Катя подставила лицо еще жаркому солнцу, закрыла глаза.
— Скажешь тоже, — возразила Лена. — Какой характер? Инстинкт.
— Постулат «Человек и стоящие ниже его животные» необъективен, потому что его составлял человек, — посмеиваясь, напомнила Катя известное изречение. — Так что все-таки будем делать?
— Ничего уже не поделаешь: третий курс, — философски ответила Лена. — Остается только надеяться.
— Пожалуй… А что пишет твой верный Дима?
— «Верный»… Скажешь тоже… Пишет, что у них, на Севере, уже вовсю зима, пишет, что скучает и все время со мной разговаривает, что ждет не дождется. И так далее, и тому подобное… Наделал глупостей, а теперь страдает. Интересные, если честно, письма.
— Сам факт интересен. Кто сейчас пишет друг
— Дневников… Скажешь тоже…
Они идут, болтая о том о сем, заглушая в себе тревогу, стараясь не думать о главном — неужели они останутся без государственных, настоящих дипломов? Но тревога эта живет в них с первого курса, и Лена ловит себя на постыдной, унижающей ее мысли: уж лучше было бы дать взятку в инязе.
2
Хорошо стоять на посту: можно без помех размышлять о жизни — настоящей, прошедшей и будущей.
Над головой серое, тяжелое небо; сливается на горизонте с таким же тяжелым и серым морем. Край земли… Граница… Почему народ панически боится армии? Нечего ее бояться, к ней надо просто готовиться. Хотя, конечно, потеря времени… А с другой стороны, где еще стать настоящим мужчиной? В бандитских формированиях? Дима поежился, как от холода. «Драться легче, чем думать», — писал Олдингтон — из того, «потерянного поколения» Первой мировой. Но ведь он, фронтовик, еще как дрался! А уж потом стал думать, писать — о войне и о том, что ждало фронтовиков после.

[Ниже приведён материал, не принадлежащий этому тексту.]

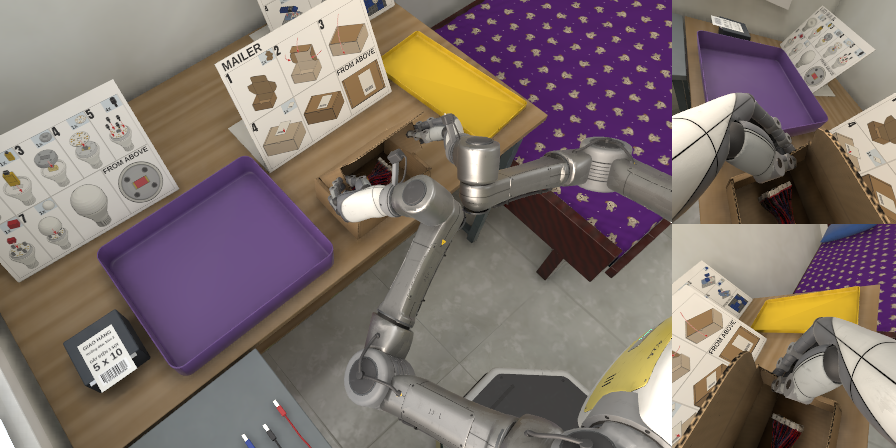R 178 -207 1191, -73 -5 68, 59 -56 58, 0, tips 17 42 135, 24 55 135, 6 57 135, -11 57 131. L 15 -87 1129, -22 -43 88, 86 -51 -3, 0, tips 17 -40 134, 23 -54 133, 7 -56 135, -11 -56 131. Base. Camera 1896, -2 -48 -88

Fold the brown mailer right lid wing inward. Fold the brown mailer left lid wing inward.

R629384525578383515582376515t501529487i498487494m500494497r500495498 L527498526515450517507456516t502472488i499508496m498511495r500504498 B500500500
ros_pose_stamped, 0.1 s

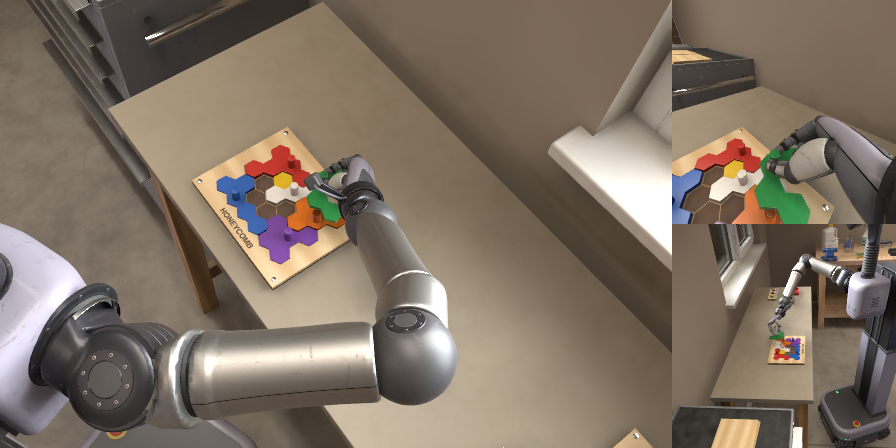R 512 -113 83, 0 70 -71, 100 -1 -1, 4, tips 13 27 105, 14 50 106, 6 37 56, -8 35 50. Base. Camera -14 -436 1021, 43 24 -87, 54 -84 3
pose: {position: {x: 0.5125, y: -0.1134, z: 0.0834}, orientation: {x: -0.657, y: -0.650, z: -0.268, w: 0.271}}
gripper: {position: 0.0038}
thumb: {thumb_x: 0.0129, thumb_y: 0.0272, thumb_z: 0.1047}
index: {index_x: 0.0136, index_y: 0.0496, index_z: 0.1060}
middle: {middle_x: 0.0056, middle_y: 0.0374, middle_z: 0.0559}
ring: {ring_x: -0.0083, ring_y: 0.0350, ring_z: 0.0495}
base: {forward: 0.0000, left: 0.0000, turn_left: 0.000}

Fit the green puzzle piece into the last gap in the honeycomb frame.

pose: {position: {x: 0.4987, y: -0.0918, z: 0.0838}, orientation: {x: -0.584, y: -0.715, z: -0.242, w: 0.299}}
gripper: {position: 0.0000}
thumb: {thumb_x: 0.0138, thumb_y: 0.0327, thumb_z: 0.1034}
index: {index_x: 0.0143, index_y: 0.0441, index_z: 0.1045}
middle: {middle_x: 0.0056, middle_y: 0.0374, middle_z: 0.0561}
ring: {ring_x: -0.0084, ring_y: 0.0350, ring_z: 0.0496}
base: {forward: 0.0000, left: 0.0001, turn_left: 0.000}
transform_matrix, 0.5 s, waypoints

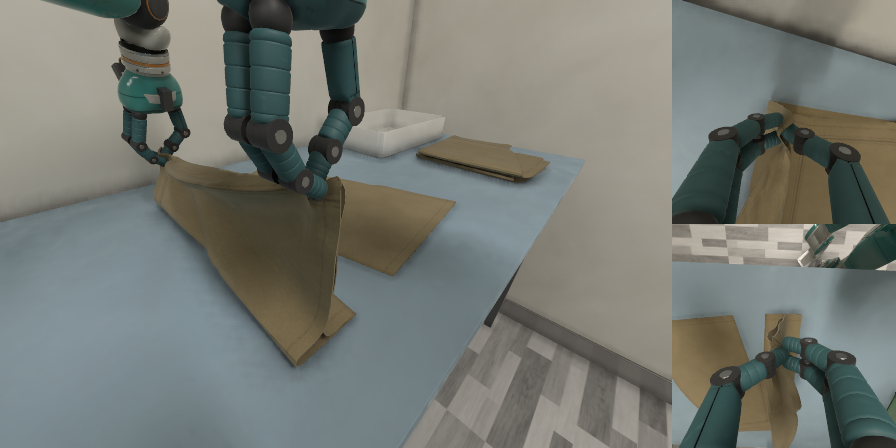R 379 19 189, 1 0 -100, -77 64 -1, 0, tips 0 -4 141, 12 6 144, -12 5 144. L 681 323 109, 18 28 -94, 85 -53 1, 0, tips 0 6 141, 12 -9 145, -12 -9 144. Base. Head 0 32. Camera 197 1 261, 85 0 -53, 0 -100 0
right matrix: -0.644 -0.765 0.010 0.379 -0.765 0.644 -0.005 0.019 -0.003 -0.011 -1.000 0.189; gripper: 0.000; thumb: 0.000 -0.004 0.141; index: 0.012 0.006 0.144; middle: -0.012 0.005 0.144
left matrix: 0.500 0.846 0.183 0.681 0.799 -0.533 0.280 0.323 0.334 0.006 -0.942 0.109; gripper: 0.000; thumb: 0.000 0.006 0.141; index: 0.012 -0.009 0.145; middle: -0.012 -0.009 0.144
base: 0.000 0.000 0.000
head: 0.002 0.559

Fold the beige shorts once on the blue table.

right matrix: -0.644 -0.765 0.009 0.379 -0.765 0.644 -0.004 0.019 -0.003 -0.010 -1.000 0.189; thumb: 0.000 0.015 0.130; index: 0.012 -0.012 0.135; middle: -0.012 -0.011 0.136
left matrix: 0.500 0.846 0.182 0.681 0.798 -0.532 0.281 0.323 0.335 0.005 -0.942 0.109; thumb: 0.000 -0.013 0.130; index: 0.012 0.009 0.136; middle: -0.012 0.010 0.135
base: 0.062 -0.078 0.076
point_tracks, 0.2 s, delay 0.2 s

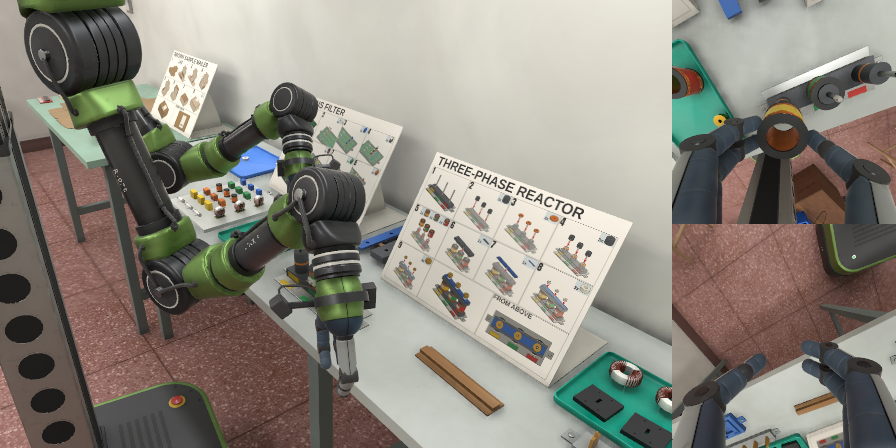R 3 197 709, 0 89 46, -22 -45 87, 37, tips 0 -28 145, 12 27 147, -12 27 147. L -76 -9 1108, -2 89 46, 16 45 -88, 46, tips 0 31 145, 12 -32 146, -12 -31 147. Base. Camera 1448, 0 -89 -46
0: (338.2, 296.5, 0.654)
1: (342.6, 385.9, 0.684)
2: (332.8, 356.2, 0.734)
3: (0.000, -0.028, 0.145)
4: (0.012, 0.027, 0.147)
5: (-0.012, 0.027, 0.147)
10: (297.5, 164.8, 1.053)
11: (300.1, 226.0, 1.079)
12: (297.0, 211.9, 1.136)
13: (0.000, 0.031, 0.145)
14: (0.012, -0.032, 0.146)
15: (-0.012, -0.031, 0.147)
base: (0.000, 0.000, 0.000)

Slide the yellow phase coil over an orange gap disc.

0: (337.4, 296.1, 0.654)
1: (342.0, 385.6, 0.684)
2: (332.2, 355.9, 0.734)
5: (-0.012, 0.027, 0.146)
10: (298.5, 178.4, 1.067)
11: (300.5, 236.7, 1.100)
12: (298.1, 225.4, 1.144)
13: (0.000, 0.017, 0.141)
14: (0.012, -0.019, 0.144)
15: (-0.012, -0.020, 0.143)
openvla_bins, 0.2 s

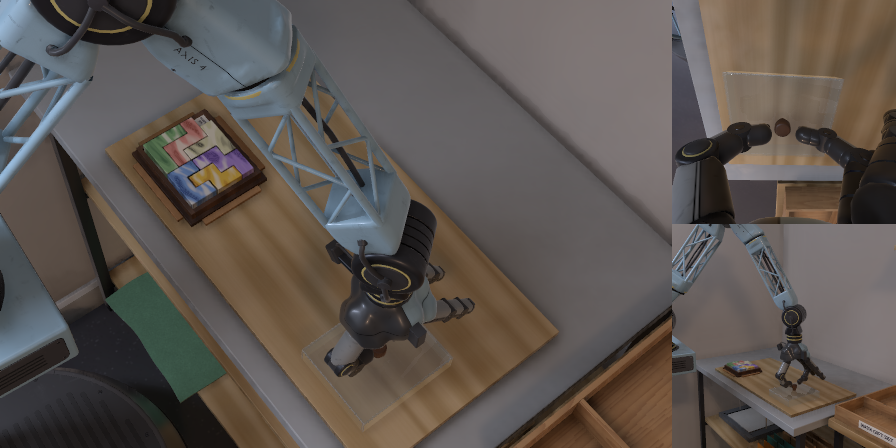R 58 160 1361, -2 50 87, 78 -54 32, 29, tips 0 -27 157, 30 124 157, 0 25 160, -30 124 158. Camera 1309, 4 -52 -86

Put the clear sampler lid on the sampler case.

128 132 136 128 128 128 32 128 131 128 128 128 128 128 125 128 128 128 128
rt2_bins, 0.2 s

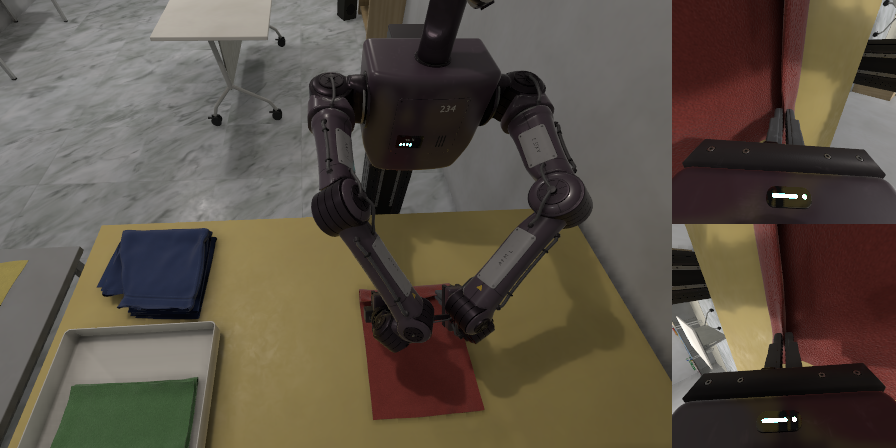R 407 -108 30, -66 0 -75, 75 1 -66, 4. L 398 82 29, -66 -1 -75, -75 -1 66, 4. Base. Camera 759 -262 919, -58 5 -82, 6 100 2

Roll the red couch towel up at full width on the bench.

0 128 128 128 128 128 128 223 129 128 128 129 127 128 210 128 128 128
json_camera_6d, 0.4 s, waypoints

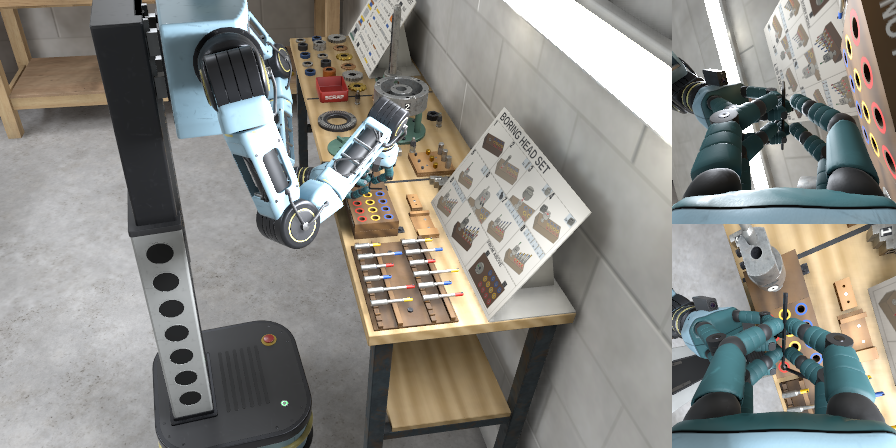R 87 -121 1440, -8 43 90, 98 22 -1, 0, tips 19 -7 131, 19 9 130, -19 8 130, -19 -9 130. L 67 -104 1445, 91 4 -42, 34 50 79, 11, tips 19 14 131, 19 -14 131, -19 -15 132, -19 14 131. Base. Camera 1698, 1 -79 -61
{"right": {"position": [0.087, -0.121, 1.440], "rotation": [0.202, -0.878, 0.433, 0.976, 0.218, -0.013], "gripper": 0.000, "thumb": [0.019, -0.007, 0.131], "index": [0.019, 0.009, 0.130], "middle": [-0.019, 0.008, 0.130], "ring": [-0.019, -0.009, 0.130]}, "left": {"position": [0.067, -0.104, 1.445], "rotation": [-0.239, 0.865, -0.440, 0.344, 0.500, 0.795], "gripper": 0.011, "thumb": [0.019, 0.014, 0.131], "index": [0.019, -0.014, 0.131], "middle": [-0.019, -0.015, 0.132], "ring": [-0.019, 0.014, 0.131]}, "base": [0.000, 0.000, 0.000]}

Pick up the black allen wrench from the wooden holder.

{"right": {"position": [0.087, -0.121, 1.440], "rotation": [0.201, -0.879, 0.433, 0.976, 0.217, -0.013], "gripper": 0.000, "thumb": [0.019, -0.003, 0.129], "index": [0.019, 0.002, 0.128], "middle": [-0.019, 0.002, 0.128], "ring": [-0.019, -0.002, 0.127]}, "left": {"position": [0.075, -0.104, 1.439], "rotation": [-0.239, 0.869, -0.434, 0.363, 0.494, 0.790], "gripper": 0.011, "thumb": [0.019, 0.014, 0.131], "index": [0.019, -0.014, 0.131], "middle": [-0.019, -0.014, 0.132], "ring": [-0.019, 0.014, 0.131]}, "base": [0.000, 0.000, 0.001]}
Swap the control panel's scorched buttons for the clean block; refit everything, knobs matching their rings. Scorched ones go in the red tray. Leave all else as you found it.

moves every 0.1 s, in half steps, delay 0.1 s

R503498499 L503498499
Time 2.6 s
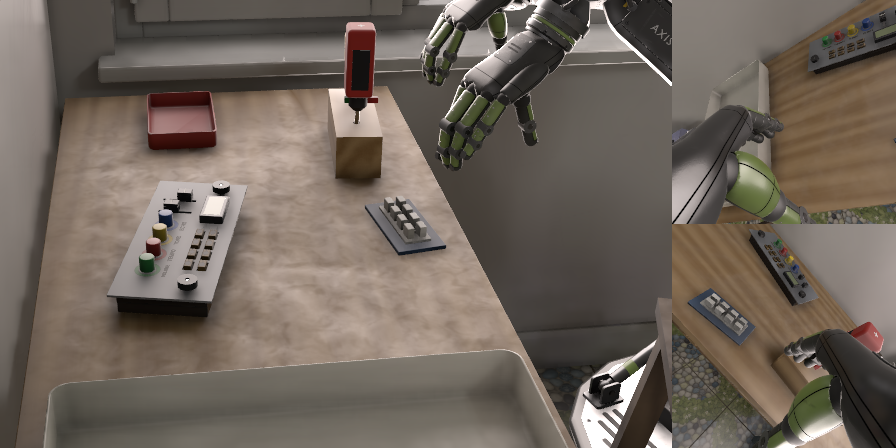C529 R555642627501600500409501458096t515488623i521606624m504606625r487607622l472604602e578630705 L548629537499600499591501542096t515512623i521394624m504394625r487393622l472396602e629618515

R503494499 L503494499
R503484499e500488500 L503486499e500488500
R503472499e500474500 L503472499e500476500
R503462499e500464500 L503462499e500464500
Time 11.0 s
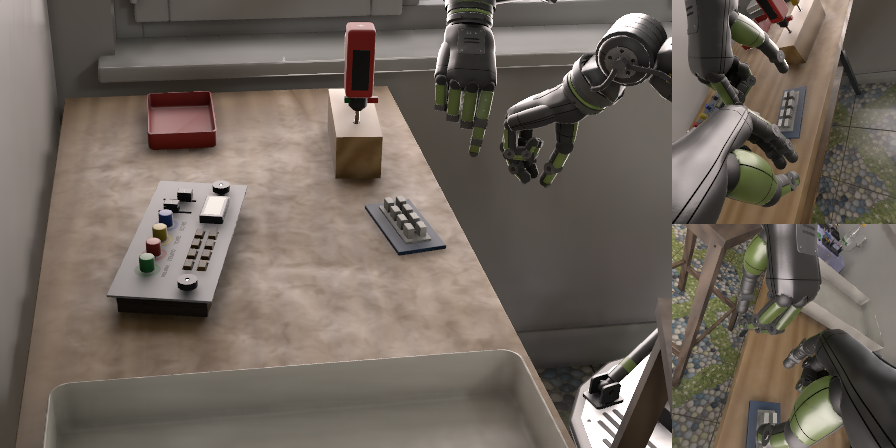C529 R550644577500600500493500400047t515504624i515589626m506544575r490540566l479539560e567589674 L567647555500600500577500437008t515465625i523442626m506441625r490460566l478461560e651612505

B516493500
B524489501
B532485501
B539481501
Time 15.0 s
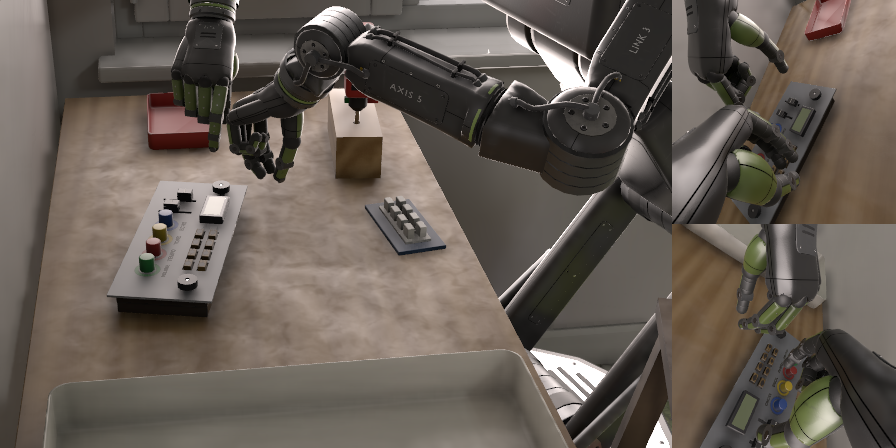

Дима смотрит на море и вспоминает лето, последнее на гражданке.
— Где ты выучился так лягаться? — там же, в лесу, после мучительной, бессонной ночи подошел он к Петьке.
Наслаждались березовым соком девчонки, наперебой подставляя под висящие на деревьях кружки свои стаканчики, чашки; Серега с Наташей хлопотали у горящей синим огнем спиртовки — им по жребию выпало готовить завтрак; смотрела издалека, с другого края поляны, медовым взглядом Таня, и свежие ландыши светились у нее в волосах. Ее взгляд пугал и притягивал, отталкивал и манил, и, спасаясь от душевной сумятицы, чувствуя, что окончательно запутался в ощущениях, мыслях, страстях, Дима изо всех сил пытался вернуться в прежний, не замутненный томлением мир.
Петька разминался, как всегда по утрам, на залитой солнцем соседней поляне.
— Лягаться? — переспросил он. — Скажешь тоже… Это же каратэ. А-а-а, — заорал он вдруг дурным голосом, повергая невидимого противника ловким ударом наземь. — У нас клуб в подвале. Летом начнем осваивать джиу-джитсу, отца и мать каратэ. В армии, если что, пригодится. — Он поймал непонимающий взгляд Димы. — Про дедовщину слыхал? То-то… Нужно наращивать мышцы и оттачивать мастерство ближнего боя, понял?
Все знали, что Петька не собирается никуда поступать: отец — кадровый военный — наказал идти в армию.
— Что ты сейчас можешь выбрать, в твои-то годы? — сказал он сыну. — Послужи, возмужай — у нас все служили в роду, — научись за себя постоять, а уж потом выбирай, что душе угодно. Осенью, к призыву, тебе как раз восемнадцать. Сам Бог велел!
На Петьку в классе смотрели, не скрывая почтительного восторга и ужаса: все знали, что творится в армии, все ее как огня боялись, а Петька — нет, лез в самое пекло.